On May 22, Mrs Anandiben Patel took oath as the Chief Minister of Gujarat succeeding Mr Narendra Modi. What has not been highlighted is that this anointment comes soon after the Supreme Court in a judgement (Dipak Babaria & Anr. V State of Gujarat & Ors.) dated January 23, severely indicted her in a land allotment case as the revenue minister of Gujarat
The Gujarat government through its minister Mrs Anandiben Patel allowed the purchase of about 40 acres of land in Kutch district by Indigold Refinery Ltd (IRL) for a consideration of Rs 70 lakhs in 2003. The sale deeds indicated that the buyer had bought the land for industrial purposes. No steps were taken by the buyer to put up any industry on the said land and five years later, it applied to the Collector & Deputy Collector at Bhuj requesting for permission to sell the land to another Company--Alumina Refinery Ltd (ARL) to set up an Alumina refinery. Immediately thereafter, the ARL wrote a letter to the Chief Minister of Gujarat seeking permission to purchase the land. The departmental note clearly states that under the relevant law the buyer of the land should commence the industrial activity within a period of 3 years from date of the certificate of purchase, and within 5 years start the manufacture of goods and provide the services. Where the buyer fails to commence the industrial activity, the Collector has to initiate an enquiry as to whether the buyer has failed to commence industrial activity or production. Thereafter, if on giving the buyer an opportunity to be heard, the Collector comes to a conclusion that the buyer has failed to do so, he has to determine the payment of compensation, and pass an order that the land shall vest in the state government.
According to the above stated law, even the Chief Secretary to the government of Gujarat noted on the file: “We should take back the land. Allotment [to ARL] may be separately examined”. The Supreme Court observed that the minister of revenue Mrs Anandiben Patel thereafter wrote on the file: “Land is of private ownership. As a special case, permission be granted for sale”. The Chief Secretary noted yet again that the government should take back the land and re-allot it to the new party (ARL). But the minister did not budge and replied stating: “As a special case as suggested earlier, permission for sale be given”.
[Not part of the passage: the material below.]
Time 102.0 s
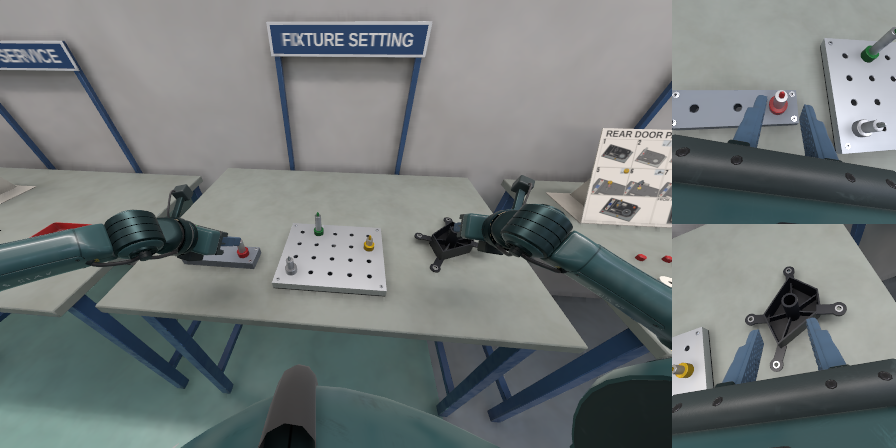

The Supreme Court observed in the Judgement:
“In view of this direction by the minister, the department has, thereafter, taken the decision that the permission be given as a special case but not to be treated as precedent. Thus, the opinion of the Principal Secretary, Land Revenue that 50% of the unearned income be taken by the Government was not accepted. Similarly, the opinion of the Chief Secretary that the land be resumed, and then be re-allotted to the new party was also not accepted.”
This grant of Permission to IRL to sell the land to ARL led to the sale deed between IRL and ARL and subsequently all the permission(s) from the Industries Commissioner were obtained with ease. The Supreme Court further stated in the Judgement:
“In the instant case, the respondent No.4 (IRL) claims to have purchased the land for Rs.70 lakhs. As per the jantri price of the lands at that time, i.e. even at the Government rate in 2008, the land was worth Rs 4.35 crores. The collector was expected to dispose of the land by Auction which is the normal method for disposal of natural resources which are national assets. The Jantri price is an official price. In actual auction the State could have realised greater amount. In permitting the sale inter-se parties, the State exchequer has positively suffered.”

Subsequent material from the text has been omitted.